Pour répondre à ces contraintes, les institutions segmentent leur portefeuille de formation continue entre produits stratégiques et offres de service. D’un côté, les formations certifiantes (CAS, DAS, MAS), pensées comme de véritables produits concurrents, soumis à des exigences de rentabilité et de positionnement stratégique; de l’autre, des formats courts, non certifiants, plus souples, pensés comme un prolongement de la mission académique et des besoins du marché du travail.

Le CAS en droit et intelligence artificielle, récemment lancé à l’UniNE, incarne la première logique. À l’inverse, les colloques juridiques à quelques centaines de francs visent surtout à nourrir le lien avec la pratique. « Certaines de ces formations peuvent être déficitaires – elles sont compensées par d’autres », explique Valérie Défago. Les institutions gèrent ainsi leur offre comme un portefeuille: chaque produit ne vise pas la rentabilité immédiate, mais l’équilibre d’ensemble.
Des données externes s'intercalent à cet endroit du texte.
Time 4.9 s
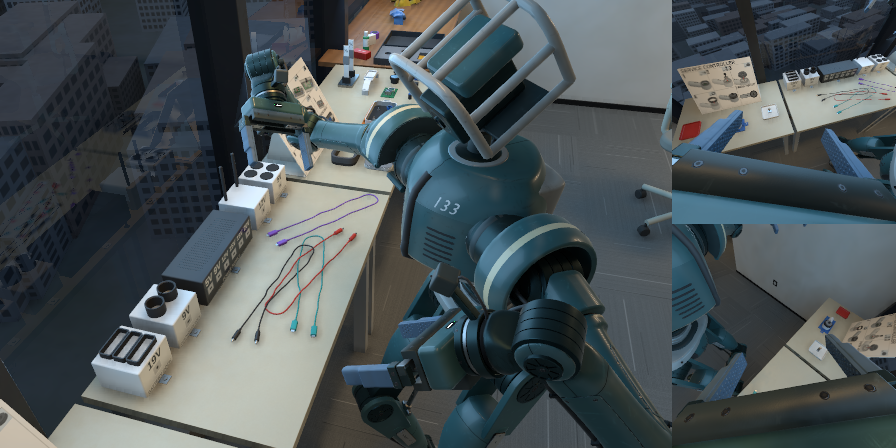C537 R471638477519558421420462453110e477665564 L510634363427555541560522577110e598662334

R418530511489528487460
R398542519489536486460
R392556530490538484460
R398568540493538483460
Dans ce paysage mouvant, la formation continue pousse les institutions à adopter une logique de marché: chaque offre doit répondre à une demande, se différencier, trouver son public. « On ne peut pas lancer une formation avec seulement trois inscriptions », affirme la doyenne de la faculté de droit de l’UniNE. « C’est le marché qui décide », ajoute René Graf. 

Pour répondre plus rapidement aux besoins émergents, les établissements misent sur des formats plus flexibles: blended learning, modules empilables, microcertifications. Ce sont aussi des laboratoires d’innovation pédagogique: « Ces produits ont des cycles de vie plus courts, ce qui permet de tester des dispositifs qu’il est plus complexe d’introduire dans la formation de base », souligne René Graf. 
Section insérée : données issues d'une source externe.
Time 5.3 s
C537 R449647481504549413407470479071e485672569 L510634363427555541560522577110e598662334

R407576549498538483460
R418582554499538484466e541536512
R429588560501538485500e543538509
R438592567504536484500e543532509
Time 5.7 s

Certaines formations naissent aussi d’initiatives conjointes, comme le CAS en fiscalité des petites et moyennes entreprises développé par l’UniNE et la haute école de gestion. Derrière chaque lancement, une logique: tester, apprendre, s’adapter. La formation continue devient un terrain d’expérimentation stratégique – mais aussi un marqueur de positionnement dans un paysage en pleine recomposition.

Ce travail journalistique a été réalisé pour le cours « Pratiques journalistiques thématiques » dans le cadre du master en journalisme de l’Académie du journalisme et des médias (AJM) de l’Université de Neuchâtel.